Compared with traditional detection methods, the use of UAVs is inexpensive and affords higher mobility, efficiency, and safety. However, UAV efficiency can be affected by the climate, lighting, wind, and blind spots in the test area and by the limitation of UAV operational technology. In the future, these limitations may be overcome through the use of relatively robust camera lenses, sensors, systems, and automation technologies, making UAVs safer and more efficient and increasing their application in the field of construction.

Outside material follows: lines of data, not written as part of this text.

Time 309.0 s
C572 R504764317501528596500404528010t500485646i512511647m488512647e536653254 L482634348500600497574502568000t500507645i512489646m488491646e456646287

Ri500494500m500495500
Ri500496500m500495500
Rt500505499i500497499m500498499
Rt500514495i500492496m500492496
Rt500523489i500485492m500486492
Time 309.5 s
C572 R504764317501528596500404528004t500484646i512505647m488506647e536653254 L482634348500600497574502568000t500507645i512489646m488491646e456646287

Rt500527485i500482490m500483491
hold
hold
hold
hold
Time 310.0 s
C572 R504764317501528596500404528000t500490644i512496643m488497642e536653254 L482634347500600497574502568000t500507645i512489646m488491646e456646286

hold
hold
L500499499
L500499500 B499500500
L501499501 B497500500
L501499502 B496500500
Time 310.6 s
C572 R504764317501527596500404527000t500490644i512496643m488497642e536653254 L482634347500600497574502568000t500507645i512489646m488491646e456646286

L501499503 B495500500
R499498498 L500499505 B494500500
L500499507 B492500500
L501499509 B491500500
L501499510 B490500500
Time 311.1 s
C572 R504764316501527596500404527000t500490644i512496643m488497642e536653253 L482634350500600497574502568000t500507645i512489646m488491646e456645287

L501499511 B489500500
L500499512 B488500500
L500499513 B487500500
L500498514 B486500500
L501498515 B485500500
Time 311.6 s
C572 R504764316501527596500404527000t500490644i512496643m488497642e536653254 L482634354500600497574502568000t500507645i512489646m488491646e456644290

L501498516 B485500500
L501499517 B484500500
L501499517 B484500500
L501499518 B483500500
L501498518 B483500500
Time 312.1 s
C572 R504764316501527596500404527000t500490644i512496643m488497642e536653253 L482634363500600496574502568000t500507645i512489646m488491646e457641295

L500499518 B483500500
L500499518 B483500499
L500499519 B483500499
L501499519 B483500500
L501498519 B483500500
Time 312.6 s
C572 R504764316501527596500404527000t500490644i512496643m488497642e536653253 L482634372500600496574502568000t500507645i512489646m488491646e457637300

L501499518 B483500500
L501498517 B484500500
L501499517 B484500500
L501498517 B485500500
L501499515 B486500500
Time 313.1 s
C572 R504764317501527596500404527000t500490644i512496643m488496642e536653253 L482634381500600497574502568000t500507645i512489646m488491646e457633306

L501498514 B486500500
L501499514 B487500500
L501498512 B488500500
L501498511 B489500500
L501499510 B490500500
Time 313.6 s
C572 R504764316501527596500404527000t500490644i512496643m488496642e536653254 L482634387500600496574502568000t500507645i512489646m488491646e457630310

In the current study, the recognition accuracy for spalling was slightly low, indicating some limitations in spalling recognition from the existing images. Therefore, in future studies, the use of infrared scanners, which detect differences in depth and recognize whether tiles have fallen, is highly recommended to improve recognition accuracy. Besides using larger data, a deeper network can be also considered. Deeper network can identify more detailed characteristics to improve the accuracy. Moreover, in the aspect of simultaneously identifying multiple defect types, different tags can be given in the image and use the corresponding loss functions. In the aspect of normal photos (without deterioration), the normal photo would be also given relatively lower belonging probabilities to the four deterioration types. Two methods are considered to further improve the model adaptation: (1) to set a basic threshold in the model; that is, if the input photos are lower than the threshold, they are classified as background (not belonging to the four types of deterioration); and (2) to take photos of normal exterior wall tiles equivalent to the number of single-deteriorated photos as the background type (the fifth type) and then retrain the model.

Data Availability

The data used to support the findings of this study are available from the corresponding author upon request.

Conflicts of Interest

The authors declare that they have no conflicts of interest.